Coming home over the marshes with the taste of violet on my tongue, the sun glanced off the grey clouds, golden. Everything was fresh and strong after the thunderstorm, and the frogs and blackbirds loud, loud. Last week I ate violets too, but already the lilies-of-the-valley have overtaken them. Things move fast here in the forest, and if you don't keep up you can miss them.
I live in the downtown of a mid-sized Canadian city. The park near my house is part of a water treatment plant, and the marsh with all its glory of bird song is carefully managed by city staff, who cull the buckthorn and build nesting sites for the turtles. The highway is never out of earshot. Dogs run through the trees, and coyotes. The careful prints of deer are clear in the spring mud. This is where I live, and it is beautiful.
Twilight settles in as I sit down to write. The clouds turn gossamer pink, and the last true light glows on wooden beams and vinyl siding. A turkey vulture soars up over the apartment building next door. From the window of my townhouse I have seen jays tracing each other's footsteps across the air, and heard flickers calling across the cold, clear nights of early spring.

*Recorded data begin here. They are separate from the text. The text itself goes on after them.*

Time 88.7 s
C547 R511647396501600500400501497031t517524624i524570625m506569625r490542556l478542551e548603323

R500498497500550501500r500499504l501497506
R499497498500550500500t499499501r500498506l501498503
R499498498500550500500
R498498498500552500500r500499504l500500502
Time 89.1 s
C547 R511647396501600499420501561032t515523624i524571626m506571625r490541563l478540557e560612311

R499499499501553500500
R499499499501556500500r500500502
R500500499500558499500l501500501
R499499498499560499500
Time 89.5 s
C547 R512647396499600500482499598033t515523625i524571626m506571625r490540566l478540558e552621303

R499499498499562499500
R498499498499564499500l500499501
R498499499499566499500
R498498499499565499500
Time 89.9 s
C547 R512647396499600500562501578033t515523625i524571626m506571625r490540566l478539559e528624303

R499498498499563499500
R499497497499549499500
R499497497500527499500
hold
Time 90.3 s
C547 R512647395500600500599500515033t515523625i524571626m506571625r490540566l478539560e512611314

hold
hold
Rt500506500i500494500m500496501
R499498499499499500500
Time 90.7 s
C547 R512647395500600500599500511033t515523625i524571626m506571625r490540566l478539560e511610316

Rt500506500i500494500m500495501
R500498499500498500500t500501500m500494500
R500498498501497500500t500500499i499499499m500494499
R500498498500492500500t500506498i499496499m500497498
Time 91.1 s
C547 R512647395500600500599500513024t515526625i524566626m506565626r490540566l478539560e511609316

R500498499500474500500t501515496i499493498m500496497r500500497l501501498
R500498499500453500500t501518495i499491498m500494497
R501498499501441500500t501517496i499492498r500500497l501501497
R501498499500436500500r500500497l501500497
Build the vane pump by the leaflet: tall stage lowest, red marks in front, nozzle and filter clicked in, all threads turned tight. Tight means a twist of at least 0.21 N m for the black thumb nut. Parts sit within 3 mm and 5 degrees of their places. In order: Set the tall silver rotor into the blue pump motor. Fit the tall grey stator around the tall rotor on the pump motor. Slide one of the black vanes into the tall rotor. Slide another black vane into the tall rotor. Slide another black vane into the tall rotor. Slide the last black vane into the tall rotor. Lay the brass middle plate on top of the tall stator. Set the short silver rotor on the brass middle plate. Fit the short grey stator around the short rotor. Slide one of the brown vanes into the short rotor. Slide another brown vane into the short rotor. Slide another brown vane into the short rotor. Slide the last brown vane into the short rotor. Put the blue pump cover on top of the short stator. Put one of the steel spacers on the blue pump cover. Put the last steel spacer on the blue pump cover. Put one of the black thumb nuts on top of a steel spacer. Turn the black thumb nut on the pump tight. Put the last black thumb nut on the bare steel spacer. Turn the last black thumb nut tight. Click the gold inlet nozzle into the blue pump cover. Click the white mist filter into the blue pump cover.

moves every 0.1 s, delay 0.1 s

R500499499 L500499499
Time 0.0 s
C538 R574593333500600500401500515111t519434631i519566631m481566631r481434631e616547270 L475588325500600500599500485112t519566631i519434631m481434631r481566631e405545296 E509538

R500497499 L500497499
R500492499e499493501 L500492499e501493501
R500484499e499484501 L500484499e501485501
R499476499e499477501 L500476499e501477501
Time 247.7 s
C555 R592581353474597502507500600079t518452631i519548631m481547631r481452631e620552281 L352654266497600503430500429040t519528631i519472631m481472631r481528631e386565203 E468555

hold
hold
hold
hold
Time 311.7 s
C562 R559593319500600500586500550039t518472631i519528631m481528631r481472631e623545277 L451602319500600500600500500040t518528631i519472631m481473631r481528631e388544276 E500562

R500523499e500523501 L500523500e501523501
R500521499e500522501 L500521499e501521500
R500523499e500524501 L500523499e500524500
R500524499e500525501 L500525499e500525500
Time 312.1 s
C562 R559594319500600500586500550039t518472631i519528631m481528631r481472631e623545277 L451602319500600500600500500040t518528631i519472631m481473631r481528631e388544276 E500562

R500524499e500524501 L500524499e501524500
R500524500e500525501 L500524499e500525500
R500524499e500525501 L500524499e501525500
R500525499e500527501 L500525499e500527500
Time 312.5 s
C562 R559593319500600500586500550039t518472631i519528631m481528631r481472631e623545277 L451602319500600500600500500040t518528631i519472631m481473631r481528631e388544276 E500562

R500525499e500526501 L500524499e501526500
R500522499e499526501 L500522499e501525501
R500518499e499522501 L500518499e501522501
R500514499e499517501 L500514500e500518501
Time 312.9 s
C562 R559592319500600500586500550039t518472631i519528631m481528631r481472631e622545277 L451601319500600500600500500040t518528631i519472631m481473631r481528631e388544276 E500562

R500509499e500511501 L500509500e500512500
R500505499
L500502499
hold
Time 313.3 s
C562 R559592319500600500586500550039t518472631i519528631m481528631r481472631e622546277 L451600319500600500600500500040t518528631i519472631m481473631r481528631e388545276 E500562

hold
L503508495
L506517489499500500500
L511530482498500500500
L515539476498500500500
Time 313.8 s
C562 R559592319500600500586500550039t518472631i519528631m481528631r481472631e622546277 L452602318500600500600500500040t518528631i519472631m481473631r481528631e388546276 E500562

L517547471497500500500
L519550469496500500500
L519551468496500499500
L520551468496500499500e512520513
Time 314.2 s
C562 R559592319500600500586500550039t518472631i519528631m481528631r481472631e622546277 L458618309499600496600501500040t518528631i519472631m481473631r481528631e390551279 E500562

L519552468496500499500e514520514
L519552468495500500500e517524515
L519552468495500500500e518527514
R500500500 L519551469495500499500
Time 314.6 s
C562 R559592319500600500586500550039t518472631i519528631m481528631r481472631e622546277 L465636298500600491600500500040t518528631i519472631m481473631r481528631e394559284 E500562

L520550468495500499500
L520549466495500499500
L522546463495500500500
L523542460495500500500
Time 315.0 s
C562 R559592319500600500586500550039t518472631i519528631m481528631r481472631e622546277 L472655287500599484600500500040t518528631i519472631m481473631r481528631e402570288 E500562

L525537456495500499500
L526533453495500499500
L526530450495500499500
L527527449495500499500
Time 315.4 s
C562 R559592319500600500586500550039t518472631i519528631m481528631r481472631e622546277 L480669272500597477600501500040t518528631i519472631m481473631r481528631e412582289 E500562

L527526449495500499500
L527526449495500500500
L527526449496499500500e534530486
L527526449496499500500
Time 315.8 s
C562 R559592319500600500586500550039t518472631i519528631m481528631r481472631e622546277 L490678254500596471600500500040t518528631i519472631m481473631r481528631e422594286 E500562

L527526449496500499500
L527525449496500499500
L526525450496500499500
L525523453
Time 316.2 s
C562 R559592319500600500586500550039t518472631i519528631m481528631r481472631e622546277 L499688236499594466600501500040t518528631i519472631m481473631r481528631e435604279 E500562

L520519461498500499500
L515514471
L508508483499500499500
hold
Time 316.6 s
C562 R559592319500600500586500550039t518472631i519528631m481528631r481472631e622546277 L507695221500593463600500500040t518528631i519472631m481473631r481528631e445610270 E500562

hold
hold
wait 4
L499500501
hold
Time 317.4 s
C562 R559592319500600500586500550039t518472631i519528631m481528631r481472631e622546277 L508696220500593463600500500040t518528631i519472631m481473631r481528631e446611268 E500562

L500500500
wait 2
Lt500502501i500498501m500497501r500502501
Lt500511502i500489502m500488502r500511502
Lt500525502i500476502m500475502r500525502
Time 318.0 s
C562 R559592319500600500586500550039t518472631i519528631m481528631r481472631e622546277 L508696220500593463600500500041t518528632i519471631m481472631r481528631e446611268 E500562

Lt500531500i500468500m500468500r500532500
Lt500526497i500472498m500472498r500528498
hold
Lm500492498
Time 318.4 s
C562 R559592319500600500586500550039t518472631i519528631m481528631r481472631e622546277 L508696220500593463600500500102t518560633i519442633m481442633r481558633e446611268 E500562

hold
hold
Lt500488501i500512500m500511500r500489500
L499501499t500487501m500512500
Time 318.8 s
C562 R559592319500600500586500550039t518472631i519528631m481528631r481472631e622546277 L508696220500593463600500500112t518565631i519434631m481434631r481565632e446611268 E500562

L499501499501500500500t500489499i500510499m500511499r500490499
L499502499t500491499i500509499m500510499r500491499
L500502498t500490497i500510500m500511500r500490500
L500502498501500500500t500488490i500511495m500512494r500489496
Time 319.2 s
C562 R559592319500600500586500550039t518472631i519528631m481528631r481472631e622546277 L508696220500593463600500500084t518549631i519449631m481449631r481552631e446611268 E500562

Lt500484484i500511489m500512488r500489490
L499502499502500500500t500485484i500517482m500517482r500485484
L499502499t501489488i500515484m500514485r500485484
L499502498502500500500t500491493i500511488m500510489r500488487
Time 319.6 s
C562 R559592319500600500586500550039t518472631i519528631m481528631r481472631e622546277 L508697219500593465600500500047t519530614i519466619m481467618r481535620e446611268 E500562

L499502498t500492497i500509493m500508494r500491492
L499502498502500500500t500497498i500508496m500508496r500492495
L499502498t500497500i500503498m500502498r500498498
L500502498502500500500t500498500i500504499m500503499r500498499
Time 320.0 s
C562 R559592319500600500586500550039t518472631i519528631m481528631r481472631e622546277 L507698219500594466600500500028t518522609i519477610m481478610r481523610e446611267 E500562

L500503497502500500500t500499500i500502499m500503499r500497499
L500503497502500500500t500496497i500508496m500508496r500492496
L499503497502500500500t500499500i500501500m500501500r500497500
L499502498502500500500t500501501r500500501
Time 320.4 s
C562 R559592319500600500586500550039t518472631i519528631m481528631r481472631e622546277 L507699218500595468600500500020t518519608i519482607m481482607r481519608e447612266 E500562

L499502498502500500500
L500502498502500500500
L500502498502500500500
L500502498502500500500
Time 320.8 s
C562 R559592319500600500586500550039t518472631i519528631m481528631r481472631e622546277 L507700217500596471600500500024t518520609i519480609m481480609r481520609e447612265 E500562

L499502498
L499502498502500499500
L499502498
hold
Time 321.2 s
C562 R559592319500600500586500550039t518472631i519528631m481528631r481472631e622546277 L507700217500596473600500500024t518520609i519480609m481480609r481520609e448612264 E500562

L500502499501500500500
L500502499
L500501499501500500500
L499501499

There was an eagle over the water today, a big one. Crows were forcing it down out of the sky, and then up over the treetops, until it vanished somewhere beyond the hospital. It may have been a young golden eagle, going north. Down by the water I've watched grackles hassling crows, and crows hassling hawks, and once, an osprey touch the lake's surface with sure and deadly grace. The ducks are all tame here, but the geese are wild, wild as their great voices echoing ragged through the wood.
Am I at home in the world? I have come to wish it so. But no one is ever at home in springtime. There's always something better coming- you can feel it in the air. Best to linger, and then get home fast.